Domestic team information
- 1881: Nottinghamshire

Career statistics
| Competition | First-class |
| Matches | 2 |
| Runs scored | 23 |
| Batting average | 7.66 |
| 100s/50s | –/– |
| Top score | 15* |
| Balls bowled | 132 |
| Wickets | – |
| Bowling average | – |
| 5 wickets in innings | – |
| 10 wickets in match | – |
| Best bowling | – |
| Catches/stumpings | 1/– |
- Source: Cricinfo, 30 May 2012

= Thomas Shooter =

English cricketer

Thomas Shooter (11 March 1845 - 4 July 1919) was an English cricketer. Shooter was a right-handed batsman who bowled right-arm fast. He was born at Hucknall Torkard, Nottinghamshire.
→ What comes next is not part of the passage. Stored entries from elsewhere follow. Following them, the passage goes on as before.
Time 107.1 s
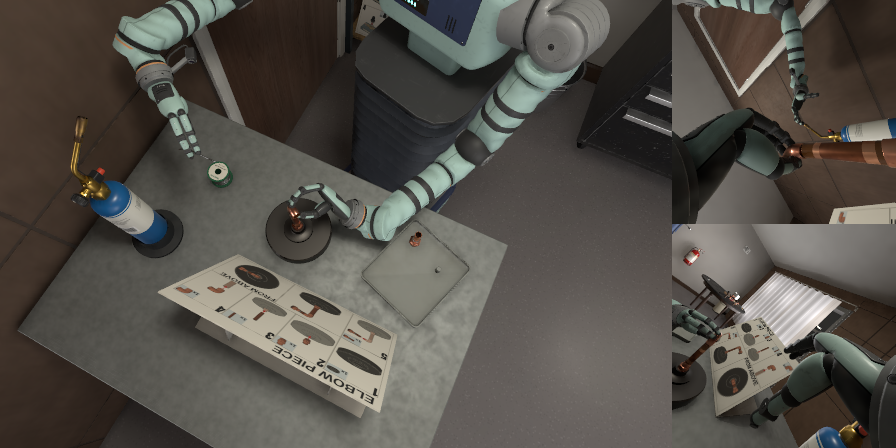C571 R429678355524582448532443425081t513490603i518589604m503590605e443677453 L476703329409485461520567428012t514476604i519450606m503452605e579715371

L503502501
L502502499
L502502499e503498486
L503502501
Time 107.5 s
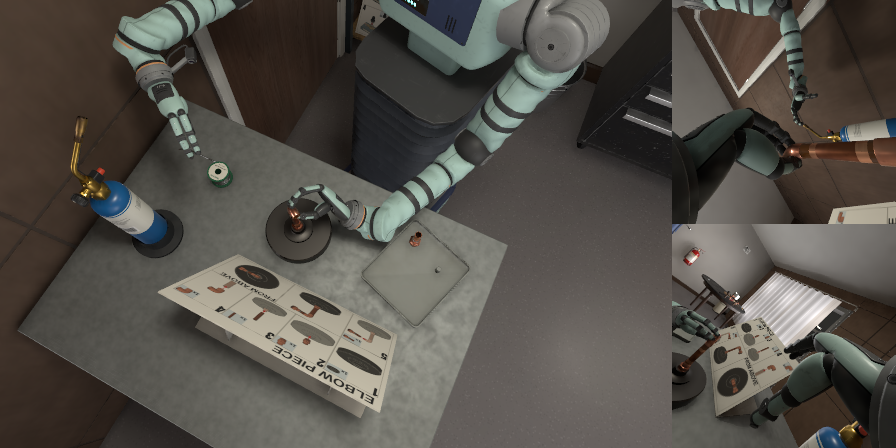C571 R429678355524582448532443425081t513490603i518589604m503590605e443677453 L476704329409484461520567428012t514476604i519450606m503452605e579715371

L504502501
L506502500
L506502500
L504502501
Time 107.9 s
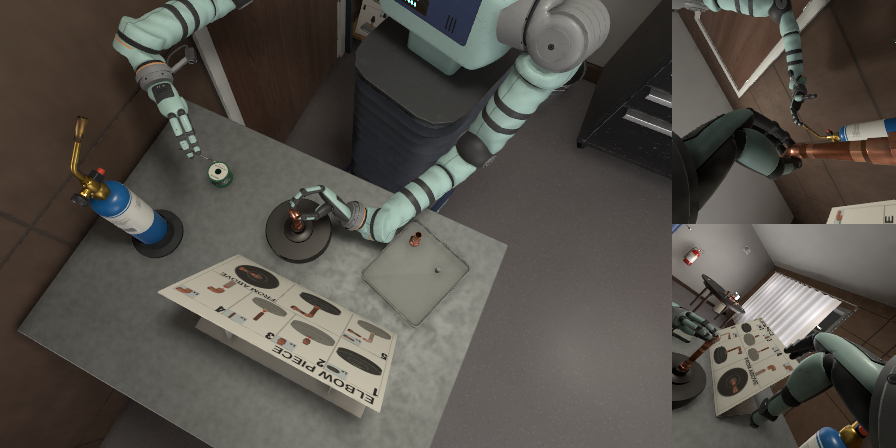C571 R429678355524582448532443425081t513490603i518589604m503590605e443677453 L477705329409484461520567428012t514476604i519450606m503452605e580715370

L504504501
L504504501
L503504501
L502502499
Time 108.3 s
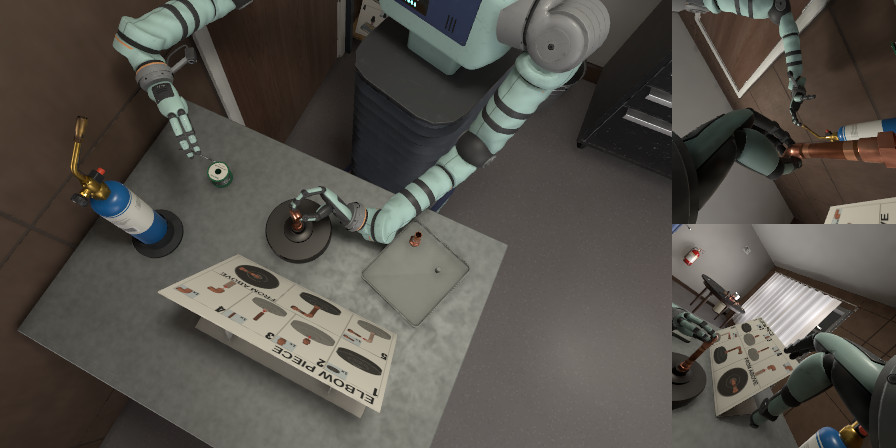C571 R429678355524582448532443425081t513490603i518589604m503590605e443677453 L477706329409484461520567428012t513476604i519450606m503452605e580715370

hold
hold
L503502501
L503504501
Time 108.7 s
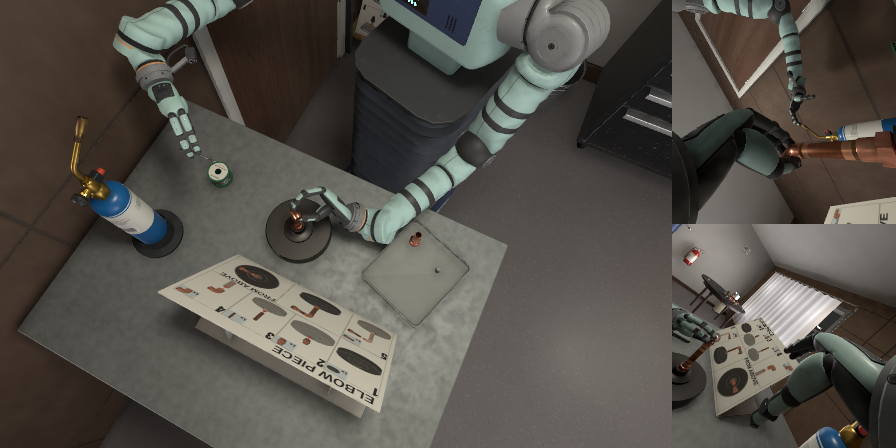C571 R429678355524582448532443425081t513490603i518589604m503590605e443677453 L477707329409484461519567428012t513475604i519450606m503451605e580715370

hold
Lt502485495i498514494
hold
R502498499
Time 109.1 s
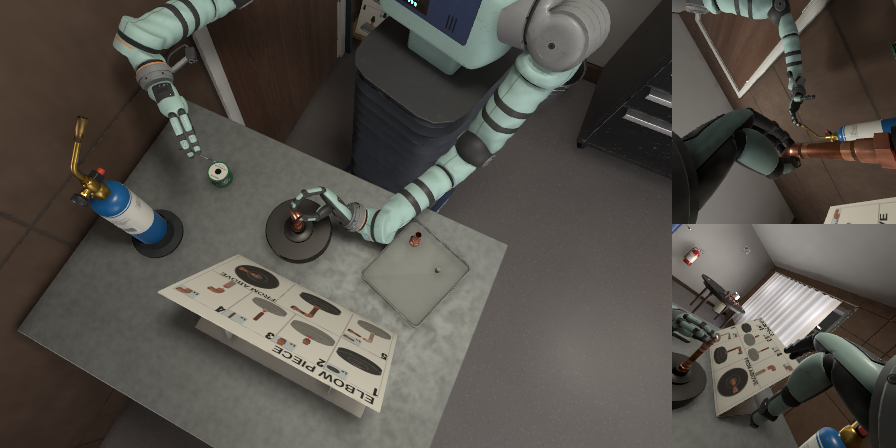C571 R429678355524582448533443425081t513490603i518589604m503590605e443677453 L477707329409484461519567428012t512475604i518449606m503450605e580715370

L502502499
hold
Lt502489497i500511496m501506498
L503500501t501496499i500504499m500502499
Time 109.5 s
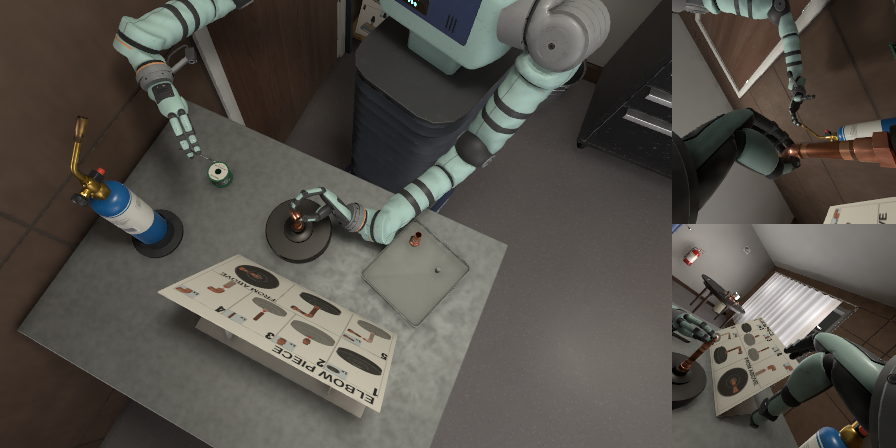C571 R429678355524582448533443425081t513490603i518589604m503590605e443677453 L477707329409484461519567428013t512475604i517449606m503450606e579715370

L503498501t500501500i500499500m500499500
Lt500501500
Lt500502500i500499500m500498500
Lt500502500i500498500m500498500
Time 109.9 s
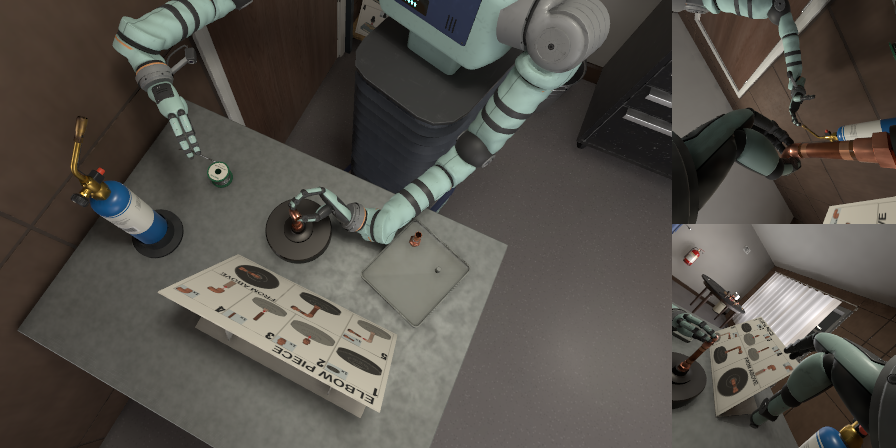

Shooter made two first-class appearances for Nottinghamshire in 1881, against Surrey at The Oval, and Sussex at the County Ground, Hove. In his first match, Surrey won the toss and elected to bat first, making 293 all out. Shooter bowled 22 overs during the innings, conceding 36 runs. In response, Nottinghamshire were dismissed for 109, with Shooter being dismissed for a duck by Ted Barratt. Forced to follow-on in their second-innings, Nottinghamshire were dismissed for 162, with Shooter once again dismissed by Barratt, this time for 5 runs. Surrey won the match by an innings and 22 runs. In his second match against Sussex, Nottinghamshire won the toss and elected to bat first, making 174 all out, with Shooter ending the innings not out on 15. Replying, Sussex made 210 all out, with Shooter bowling 11 wicketless overs for the cost of 21 runs. Nottinghamshire then made 172 all out in their second-innings, with Shooter scoring 3 runs before he was dismissed by James Lillywhite. Requiring 137 for victory, Sussex were dismissed for just 100, giving Nottinghamshire victory by 36 runs. Shooter did not bowl in their second-innings.

Outside of cricket he worked as a coal miner. He died at the town of his birth on 4 July 1919. His nephew, Walter Wright, also played first-class cricket.